No intervalo entre leituras, às vezes para
desenfastiar, volto ao Redol, ao Aquilino ou ao Torga. E ando assim uma
semanita, abro ao calha e leio umas páginas.
Desta vez peguei nas Terras do Demo, do Aquilino
Ribeiro, e apareceu-me a palavra esburgar, saída do fundo dos tempos, pela boca
de uma mulher de língua afiada, uma bruxa daquelas muito más que lançam
maldições e depois o pobre de deus tem de se haver com elas.
No caso particular, amaldiçoava alguém que até havia
de esburgar os ossos dos seus antepassados. Um horror!

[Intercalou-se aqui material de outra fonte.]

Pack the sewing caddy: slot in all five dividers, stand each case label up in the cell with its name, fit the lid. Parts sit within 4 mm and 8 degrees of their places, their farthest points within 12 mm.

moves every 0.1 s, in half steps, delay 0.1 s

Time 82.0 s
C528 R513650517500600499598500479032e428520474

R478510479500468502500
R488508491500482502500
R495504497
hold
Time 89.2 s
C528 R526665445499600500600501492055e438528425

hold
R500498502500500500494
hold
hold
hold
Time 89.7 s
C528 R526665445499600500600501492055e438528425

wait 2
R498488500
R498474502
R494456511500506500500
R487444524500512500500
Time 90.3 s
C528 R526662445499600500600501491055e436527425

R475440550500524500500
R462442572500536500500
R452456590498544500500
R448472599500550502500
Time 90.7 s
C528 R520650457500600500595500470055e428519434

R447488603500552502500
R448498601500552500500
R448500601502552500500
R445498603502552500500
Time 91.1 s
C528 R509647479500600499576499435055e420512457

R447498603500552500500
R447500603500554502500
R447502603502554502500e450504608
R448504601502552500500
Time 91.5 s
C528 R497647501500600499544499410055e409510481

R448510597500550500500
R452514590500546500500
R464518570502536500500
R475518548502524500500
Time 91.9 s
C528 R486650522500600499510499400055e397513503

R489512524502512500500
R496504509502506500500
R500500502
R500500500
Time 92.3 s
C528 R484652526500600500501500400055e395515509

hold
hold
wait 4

E, como os pensamentos são como as cerejas,
lembrei-me de quando a minha mãe me mandava ao tio Albano Jerónimo, a pedir uns
ossos. Era num dia de matança de cabritos no açougue, uma loja do outro lado da
rua, mesmo em frente à porta da sua casa. E os meus primos da Tapada iam
comigo.
Descíamos a quelha, depois o Cimo de Vila, e ainda o
Fundo de Vila, até chegar quase à paragem da camionete da carreira. A casa do tio Albano era a penúltima, à esquerda, antes da estrada. Chegados lá, fazia o
pedido e ele punha cara séria e mandava-nos esperar.
Havia muita gente na rua, em frente ao açougue. Uns
de passagem, outros à espera e alguns de um lado para o outro, atarefados.
Víamos os cabritos a serem mortos, esfolados até à ponta das patas e depois
abertos. As carnes passavam depois para a loja da casa. E ouvíamos as sentenças
de quem não tinha nada para fazer.
Muitas horas depois, às vezes mesmo já rente à noite
e com dores nas pernas de tanto esperar, o tio Albano chamava-nos e
entregava-me um embrulho de jornal a mim e outro aos meus primos. Lá dentro, 4
ou 5 ossos das patas dos cabritos, da parte abaixo dos joelhos.
Voltávamos a casa aliviados pela missão cumprida e a
minha mãe fazia uma sopa com os ossos e massa. Comíamos aquele caldo aguado,
com um osso no fundo. E acreditem ou não, ainda conseguíamos esburgar dele qualquer
coisita, umas peles brancas que revestiam o osso e as cartilagens nas pontas.
Tempo dum filho da p…, como diria o meu pai!